Spears led the teen pop pack of Christina Aguilera, Jessica Simpson and Mandy Moore, who were all seen as "pop princesses" gaining chart success in 1999. These four performers had each been developing material in 1998, but Spears changed the market in late 1998 with "...Baby One More Time", opening the door for the others. Rolling Stone wrote that Spears "spearheaded the rise of post-millennial teen pop ... Spears early on cultivated a mixture of innocence and experience that generated lots of cash". Decades later, the designation "Princess of Pop" is often applied to Spears alone.

Critical evaluation has placed Spears among the prominent figures in pop music history.

===Honorifics===

Billboard ranked Spears eighth overall as one of the greatest artists of the 2000s decade, and the fifth female overall. She was ranked 58th on the list of the Greatest Artists of All Time.

In 2016, Spears was honored with the Billboard Millennium Award, which periodically recognize singers of great impact and influence in the music industry.
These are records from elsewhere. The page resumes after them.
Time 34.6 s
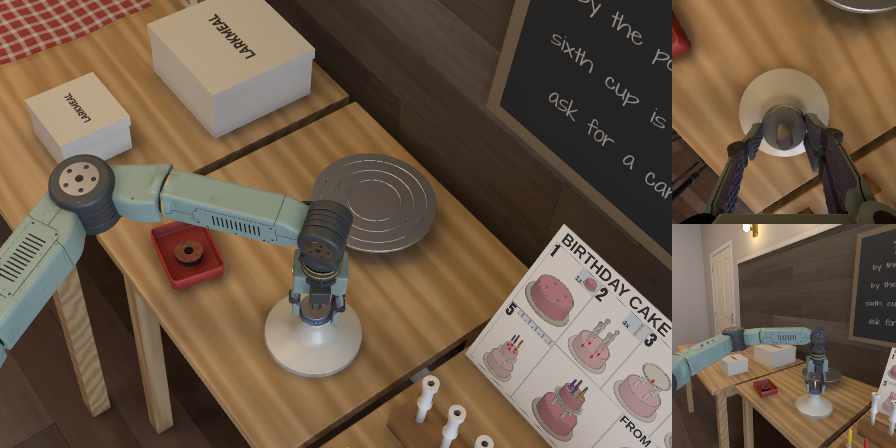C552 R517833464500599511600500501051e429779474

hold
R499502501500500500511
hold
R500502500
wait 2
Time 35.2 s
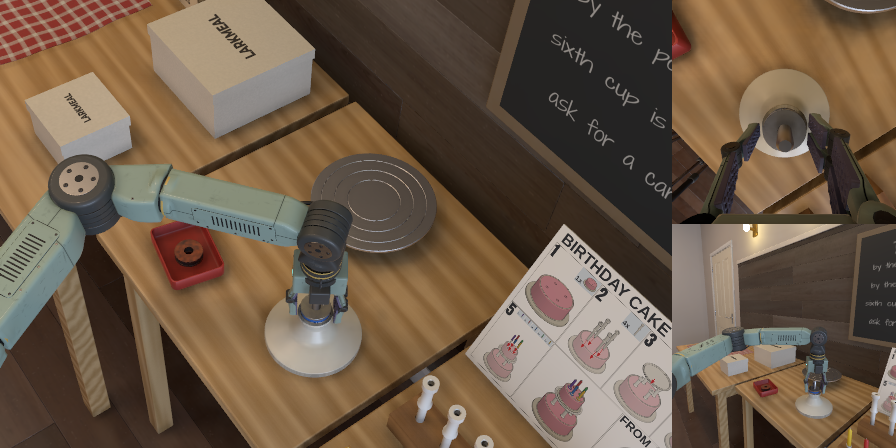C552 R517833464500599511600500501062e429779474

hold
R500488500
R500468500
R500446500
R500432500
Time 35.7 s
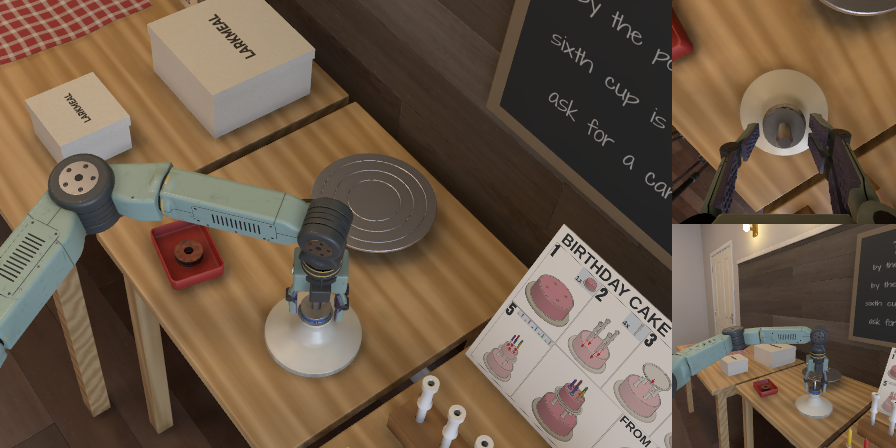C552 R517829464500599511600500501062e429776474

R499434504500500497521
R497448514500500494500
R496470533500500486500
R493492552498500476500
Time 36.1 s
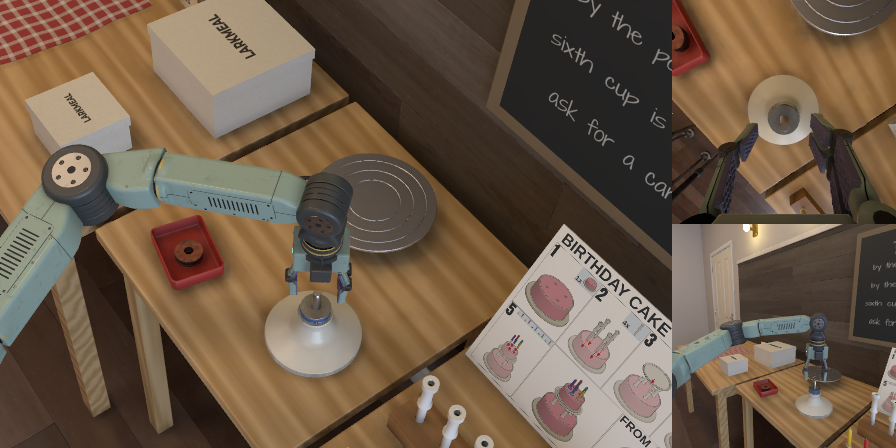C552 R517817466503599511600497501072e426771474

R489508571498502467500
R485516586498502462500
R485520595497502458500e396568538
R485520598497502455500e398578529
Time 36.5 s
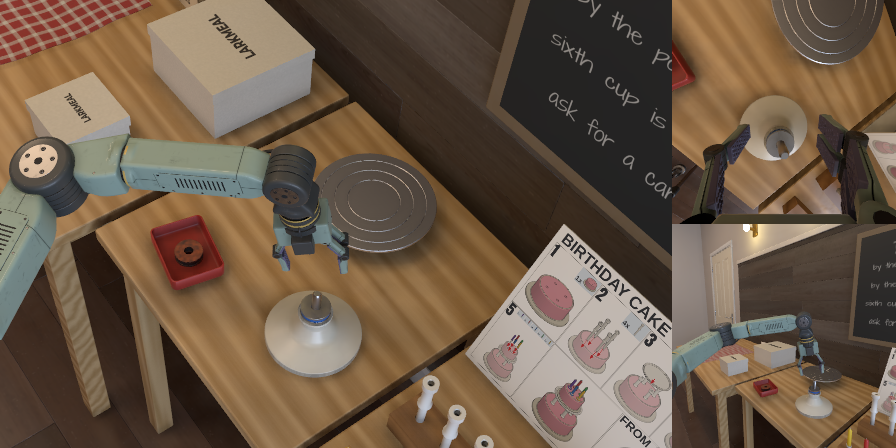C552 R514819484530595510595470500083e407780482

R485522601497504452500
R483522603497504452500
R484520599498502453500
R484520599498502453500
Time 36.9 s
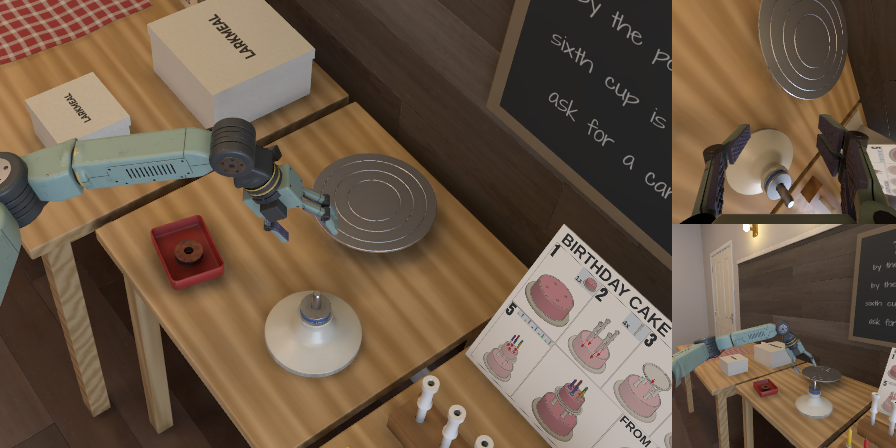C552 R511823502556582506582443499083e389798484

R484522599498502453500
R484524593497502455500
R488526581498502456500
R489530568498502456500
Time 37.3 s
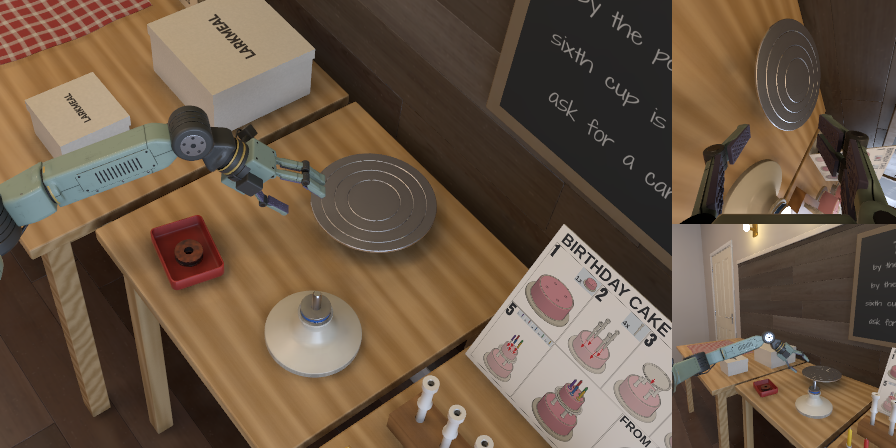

She is one of the three artists to receive this achievement (alongside Beyoncé and Whitney Houston) and, as of 2024, the last person to receive this recognition.

In 2018, Spears was honored the GLAAD Vanguard Award by the GLAAD Media Awards for fair, accurate, and inclusive representations of LGBTQ people and issues.

==Commercial success==
===Billboard achievements===
Spears has set numerous Billboard achievements, being named the top female artist of 1999 by the magazine. Billboard ranked her the 8th overall Artist of the Decade, and also recognized her as the best-selling female album artist of the 21st century's first decade, as well as the 5th overall. By the end of the 2000s decade, Billboard ranked Spears second on the Billboard 200 Artists Decade End Chart, behind Eminem, and 36th on the Billboard Hot 100 Artists Decade End. Billboard placed Spears 8th on 'The 100 Greatest Music Video Artists of All Time' and 6th on the 'Greatest Pop Stars of the 21st Century'. Billboard placed Spears as the ‘Greatest Pop Star By Year: 1981-2023’ for 1999.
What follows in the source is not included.